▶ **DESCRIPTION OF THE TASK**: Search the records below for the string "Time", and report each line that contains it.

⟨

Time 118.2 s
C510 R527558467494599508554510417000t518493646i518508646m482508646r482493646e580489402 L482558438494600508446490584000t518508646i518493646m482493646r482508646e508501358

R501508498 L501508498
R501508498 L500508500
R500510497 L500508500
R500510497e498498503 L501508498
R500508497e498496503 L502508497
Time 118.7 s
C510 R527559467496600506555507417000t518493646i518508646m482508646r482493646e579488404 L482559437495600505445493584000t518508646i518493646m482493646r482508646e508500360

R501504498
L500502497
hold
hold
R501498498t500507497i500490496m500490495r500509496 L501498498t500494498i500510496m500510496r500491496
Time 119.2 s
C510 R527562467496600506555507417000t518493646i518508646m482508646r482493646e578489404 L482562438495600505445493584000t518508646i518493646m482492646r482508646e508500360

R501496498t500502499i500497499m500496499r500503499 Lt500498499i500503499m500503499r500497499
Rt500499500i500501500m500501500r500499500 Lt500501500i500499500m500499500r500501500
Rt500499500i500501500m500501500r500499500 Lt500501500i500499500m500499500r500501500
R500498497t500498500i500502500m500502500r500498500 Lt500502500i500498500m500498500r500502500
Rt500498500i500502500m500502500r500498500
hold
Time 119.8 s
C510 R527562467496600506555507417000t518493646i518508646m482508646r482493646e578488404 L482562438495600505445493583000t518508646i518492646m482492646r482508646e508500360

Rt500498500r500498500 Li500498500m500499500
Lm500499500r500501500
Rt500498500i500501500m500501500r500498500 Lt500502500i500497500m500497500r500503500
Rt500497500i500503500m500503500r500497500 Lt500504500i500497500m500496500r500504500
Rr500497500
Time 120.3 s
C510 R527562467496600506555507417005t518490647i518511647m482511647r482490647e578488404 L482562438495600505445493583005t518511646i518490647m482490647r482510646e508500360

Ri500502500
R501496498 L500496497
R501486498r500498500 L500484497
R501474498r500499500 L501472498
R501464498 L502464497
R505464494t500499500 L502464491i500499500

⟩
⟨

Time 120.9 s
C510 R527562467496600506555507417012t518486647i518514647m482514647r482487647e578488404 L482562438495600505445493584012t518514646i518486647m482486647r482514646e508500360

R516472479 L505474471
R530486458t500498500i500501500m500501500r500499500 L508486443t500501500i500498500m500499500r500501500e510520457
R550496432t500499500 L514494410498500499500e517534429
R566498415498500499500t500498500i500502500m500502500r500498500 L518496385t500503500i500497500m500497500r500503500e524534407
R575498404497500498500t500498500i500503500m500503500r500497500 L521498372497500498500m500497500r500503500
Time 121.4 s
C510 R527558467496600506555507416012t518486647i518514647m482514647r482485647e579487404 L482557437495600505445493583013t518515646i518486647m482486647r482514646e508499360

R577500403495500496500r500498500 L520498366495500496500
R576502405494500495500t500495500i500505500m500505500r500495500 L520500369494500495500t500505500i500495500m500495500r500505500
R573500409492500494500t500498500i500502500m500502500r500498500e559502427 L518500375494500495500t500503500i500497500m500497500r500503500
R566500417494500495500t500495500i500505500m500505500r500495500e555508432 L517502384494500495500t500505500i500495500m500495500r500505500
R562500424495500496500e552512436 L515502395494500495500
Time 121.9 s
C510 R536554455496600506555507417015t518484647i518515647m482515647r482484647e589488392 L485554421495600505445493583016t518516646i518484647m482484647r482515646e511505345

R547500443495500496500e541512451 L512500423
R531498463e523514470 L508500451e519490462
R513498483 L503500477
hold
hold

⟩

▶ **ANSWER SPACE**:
Time 118.2 s
Time 118.7 s
Time 119.2 s
Time 119.8 s
Time 120.3 s
Time 120.9 s
Time 121.4 s
Time 121.9 s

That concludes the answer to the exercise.